Section 3402(o) states that SUB payments should be treated “as if they were wages” for income tax withholding purposes. The taxpayer in Quality Stores is arguing that the rule implies that SUB payments are not actually wages and that there is no corresponding rule to treat them as if they were wages for FICA tax purposes.
The Supreme Court is now expected to rule definitively on whether severance payments for involuntary separation from employment resulting from a reduction in work force, the discontinuation of a plant or operation, or other similar conditions, are subject to FICA taxes.
Taxpayers who have not yet filed protective claims should do so, and taxpayers whose protective claims have been denied should preserve their ability to file suit. The IRS denied many protective claims outside of the Sixth Circuit by arguing that CSX was settled law. Taxpayers generally have two years from the date of receipt of an IRS notice of disallowance to file suit in federal court to overturn the IRS’s decision, but they can file Form 907 to extend this deadline. The IRS must accept and sign the Form 907, and the agency has generally been accepting two-year extensions.
Filing protective claims
FICA protective refund claims may be filed without notifying the affected employees. In contrast, to file an actual refund claim (rather than a protective claim) for the employer’s share of FICA tax, the employer must first make a reasonable attempt to notify the affected employees of the availability of the refund and offer to file a refund claim on behalf of the employees for the employee share of FICA tax.
To file a refund claim on behalf of an employee, the employee must provide the employer with a written statement certifying that the employee will not file a refund claim directly with the IRS and also provide written consent for the employer to file the refund claim on the employee’s behalf.
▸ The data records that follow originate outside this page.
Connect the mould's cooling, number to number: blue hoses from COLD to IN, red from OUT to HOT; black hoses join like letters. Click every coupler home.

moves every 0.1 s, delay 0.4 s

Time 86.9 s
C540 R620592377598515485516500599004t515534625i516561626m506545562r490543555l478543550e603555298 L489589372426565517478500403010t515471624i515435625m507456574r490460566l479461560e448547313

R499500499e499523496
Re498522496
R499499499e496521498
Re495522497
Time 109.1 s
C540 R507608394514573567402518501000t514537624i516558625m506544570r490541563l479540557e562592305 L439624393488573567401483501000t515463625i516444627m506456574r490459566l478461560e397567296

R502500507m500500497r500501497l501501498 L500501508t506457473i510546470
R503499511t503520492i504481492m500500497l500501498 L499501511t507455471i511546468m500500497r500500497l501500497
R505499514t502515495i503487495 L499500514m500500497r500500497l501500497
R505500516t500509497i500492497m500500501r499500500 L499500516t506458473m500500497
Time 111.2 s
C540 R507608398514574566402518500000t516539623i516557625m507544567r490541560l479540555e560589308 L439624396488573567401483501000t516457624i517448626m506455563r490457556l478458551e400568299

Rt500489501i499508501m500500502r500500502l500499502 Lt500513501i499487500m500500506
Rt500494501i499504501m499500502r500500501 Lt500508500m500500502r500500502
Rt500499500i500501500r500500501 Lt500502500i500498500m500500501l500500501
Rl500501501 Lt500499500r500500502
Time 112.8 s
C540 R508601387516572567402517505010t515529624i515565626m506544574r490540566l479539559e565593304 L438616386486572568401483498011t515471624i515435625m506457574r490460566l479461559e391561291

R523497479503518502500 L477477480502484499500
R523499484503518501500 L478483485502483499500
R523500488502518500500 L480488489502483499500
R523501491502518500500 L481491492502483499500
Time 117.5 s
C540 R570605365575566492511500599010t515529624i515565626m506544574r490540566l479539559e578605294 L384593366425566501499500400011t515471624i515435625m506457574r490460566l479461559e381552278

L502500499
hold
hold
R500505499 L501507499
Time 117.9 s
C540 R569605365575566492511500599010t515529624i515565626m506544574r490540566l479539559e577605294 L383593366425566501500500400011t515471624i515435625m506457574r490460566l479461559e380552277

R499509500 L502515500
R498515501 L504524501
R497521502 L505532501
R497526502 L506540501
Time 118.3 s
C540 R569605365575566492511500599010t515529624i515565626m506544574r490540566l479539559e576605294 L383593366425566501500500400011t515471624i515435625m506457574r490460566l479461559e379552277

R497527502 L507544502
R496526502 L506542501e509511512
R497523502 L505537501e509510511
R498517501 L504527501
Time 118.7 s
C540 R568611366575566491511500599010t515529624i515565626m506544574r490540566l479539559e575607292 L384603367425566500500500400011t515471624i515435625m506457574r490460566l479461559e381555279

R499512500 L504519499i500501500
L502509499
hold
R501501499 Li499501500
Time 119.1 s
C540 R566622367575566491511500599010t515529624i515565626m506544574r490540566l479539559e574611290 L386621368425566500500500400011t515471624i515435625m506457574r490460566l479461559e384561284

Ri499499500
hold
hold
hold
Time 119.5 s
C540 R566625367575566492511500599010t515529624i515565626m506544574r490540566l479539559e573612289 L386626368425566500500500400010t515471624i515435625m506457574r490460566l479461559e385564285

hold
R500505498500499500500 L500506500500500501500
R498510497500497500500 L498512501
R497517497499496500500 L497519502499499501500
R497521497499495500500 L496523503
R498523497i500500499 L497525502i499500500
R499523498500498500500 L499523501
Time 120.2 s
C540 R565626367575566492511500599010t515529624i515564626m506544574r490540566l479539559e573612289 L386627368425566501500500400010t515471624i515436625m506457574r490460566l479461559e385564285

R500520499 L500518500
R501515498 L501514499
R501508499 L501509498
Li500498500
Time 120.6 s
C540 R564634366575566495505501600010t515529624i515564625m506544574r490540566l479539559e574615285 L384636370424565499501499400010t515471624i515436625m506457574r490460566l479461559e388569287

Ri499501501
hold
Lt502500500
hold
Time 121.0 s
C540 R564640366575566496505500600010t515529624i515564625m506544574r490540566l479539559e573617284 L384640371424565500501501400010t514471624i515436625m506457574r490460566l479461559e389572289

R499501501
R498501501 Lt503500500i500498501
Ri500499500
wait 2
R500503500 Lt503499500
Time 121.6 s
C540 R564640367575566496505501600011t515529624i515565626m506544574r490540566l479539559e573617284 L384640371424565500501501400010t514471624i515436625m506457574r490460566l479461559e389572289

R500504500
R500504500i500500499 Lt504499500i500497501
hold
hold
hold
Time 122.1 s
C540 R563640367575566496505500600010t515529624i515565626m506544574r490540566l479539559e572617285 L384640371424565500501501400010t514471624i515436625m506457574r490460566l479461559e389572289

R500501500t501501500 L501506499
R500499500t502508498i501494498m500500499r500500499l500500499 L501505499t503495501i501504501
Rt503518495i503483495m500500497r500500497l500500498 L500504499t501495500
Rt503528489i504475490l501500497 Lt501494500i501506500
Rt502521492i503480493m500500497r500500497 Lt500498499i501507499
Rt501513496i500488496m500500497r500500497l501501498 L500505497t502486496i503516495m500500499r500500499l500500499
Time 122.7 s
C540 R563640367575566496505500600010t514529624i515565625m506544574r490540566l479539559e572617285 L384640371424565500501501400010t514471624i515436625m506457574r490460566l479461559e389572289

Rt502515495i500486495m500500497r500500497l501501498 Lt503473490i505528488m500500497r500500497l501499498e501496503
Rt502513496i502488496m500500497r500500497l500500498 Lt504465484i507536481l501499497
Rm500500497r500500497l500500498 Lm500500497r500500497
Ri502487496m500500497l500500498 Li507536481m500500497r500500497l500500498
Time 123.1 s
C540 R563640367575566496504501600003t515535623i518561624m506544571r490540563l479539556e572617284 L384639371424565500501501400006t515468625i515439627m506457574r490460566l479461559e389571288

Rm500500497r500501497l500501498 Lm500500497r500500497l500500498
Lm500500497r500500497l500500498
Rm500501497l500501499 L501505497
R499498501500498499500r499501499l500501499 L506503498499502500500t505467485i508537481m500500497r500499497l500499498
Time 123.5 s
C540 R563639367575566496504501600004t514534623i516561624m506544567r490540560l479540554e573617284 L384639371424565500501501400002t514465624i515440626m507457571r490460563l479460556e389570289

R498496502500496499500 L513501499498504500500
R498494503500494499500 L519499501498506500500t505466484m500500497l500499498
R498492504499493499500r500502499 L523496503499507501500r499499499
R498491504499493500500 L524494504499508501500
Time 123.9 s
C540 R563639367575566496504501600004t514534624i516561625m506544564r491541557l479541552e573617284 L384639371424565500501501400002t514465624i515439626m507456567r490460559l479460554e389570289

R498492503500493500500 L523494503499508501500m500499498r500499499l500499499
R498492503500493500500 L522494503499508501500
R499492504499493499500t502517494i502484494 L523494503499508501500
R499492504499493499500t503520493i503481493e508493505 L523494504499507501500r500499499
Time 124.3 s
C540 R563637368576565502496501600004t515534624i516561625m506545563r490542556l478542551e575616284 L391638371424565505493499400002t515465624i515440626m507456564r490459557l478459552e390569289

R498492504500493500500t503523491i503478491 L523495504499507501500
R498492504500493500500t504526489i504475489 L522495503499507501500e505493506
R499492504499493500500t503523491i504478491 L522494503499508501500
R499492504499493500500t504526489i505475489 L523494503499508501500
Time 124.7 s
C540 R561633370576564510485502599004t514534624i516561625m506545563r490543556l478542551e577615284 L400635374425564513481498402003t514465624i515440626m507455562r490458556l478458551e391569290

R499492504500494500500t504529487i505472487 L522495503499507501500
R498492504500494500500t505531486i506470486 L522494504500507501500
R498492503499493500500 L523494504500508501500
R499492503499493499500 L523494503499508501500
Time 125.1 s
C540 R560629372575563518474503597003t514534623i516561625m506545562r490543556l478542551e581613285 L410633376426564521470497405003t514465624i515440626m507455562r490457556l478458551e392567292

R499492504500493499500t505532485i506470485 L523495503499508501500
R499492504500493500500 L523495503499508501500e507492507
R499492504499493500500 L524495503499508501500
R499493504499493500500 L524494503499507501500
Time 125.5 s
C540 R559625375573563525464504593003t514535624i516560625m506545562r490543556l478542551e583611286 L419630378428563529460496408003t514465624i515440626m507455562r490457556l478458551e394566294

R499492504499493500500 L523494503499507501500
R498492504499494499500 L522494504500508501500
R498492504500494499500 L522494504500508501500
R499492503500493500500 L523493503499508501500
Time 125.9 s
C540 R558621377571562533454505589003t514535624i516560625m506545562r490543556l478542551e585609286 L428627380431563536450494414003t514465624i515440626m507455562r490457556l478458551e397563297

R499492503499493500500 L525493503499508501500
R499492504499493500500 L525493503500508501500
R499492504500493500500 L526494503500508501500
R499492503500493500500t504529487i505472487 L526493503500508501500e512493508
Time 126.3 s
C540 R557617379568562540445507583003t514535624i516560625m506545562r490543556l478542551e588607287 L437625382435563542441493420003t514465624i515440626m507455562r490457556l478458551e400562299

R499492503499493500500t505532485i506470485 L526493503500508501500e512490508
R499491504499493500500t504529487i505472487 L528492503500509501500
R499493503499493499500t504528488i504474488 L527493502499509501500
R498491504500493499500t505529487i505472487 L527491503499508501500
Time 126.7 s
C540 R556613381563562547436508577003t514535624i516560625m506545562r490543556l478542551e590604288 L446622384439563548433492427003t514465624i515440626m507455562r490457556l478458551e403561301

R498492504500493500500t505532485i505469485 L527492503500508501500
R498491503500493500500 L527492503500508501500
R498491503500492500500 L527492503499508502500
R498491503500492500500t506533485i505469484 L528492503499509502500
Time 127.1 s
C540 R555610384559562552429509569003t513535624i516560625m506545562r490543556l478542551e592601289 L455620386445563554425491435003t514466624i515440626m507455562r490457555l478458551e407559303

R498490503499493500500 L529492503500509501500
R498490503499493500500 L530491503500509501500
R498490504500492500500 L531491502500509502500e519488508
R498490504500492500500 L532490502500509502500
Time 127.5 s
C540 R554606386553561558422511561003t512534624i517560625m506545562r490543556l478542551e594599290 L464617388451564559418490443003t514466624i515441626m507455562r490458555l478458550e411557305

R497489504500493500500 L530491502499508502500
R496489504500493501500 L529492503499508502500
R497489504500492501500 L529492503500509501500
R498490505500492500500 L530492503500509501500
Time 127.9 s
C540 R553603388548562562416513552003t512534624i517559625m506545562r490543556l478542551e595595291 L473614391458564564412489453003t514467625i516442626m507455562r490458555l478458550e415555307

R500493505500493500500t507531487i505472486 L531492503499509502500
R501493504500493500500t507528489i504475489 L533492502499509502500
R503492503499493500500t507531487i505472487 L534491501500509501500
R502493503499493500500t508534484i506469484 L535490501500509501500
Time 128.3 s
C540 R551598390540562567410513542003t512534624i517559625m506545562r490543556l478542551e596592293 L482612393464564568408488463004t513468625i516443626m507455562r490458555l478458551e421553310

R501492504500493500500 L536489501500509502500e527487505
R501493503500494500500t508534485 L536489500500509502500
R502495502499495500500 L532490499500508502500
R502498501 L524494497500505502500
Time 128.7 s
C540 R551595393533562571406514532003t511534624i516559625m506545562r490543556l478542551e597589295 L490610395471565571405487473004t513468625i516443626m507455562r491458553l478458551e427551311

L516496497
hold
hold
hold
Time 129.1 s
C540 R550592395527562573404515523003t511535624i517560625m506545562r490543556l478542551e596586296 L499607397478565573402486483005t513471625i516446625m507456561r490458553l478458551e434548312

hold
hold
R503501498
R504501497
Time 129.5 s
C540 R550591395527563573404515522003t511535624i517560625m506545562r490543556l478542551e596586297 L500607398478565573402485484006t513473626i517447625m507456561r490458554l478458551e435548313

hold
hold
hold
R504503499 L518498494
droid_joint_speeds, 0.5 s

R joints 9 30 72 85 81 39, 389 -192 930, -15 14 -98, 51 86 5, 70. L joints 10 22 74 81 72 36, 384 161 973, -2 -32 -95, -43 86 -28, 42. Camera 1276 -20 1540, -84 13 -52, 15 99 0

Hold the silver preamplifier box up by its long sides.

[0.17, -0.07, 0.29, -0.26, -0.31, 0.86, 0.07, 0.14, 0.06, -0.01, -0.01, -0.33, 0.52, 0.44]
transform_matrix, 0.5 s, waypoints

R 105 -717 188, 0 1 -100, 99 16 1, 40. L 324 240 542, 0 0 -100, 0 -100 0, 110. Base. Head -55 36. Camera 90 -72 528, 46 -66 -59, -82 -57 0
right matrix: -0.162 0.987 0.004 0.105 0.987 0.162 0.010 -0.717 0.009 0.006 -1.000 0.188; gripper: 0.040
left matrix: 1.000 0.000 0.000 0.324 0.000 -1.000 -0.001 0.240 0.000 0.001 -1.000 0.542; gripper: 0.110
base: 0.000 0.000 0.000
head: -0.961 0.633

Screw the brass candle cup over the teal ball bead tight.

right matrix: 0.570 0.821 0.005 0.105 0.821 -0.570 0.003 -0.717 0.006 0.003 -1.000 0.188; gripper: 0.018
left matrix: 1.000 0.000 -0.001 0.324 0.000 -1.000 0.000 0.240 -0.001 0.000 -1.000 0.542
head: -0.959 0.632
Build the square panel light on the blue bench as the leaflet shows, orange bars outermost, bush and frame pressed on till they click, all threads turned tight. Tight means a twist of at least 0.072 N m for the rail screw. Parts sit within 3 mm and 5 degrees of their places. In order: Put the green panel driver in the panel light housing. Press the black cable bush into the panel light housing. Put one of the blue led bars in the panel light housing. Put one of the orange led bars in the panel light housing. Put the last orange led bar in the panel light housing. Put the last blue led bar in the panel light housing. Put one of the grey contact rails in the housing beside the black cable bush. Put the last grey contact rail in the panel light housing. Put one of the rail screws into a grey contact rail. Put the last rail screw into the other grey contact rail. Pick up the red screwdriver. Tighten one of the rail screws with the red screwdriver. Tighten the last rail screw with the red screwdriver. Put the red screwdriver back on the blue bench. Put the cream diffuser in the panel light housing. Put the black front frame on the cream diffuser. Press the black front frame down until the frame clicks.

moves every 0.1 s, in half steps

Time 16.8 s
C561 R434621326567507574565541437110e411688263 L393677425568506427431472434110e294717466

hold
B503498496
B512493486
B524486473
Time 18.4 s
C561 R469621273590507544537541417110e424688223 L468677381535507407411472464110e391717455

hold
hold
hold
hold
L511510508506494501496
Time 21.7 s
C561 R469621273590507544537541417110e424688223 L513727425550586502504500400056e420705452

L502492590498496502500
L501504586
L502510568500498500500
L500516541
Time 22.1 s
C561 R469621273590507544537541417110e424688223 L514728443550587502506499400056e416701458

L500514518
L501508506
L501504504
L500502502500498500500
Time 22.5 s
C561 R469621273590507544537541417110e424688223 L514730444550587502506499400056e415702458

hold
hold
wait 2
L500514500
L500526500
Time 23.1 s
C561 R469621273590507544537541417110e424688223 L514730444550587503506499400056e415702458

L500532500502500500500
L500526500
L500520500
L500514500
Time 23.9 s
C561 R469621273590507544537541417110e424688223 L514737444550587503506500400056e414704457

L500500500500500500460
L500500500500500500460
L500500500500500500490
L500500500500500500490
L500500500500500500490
If employees cannot be located and/or do not provide their written consent, the employer may file a refund claim for just the employer’s share of FICA tax.
To ultimately file an actual refund claim, employee wage information must be preserved. Employers should take steps now to maintain and preserve wage information necessary to file actual refund claims in case the Supreme Court rules in favor of the taxpayer in Quality Stores.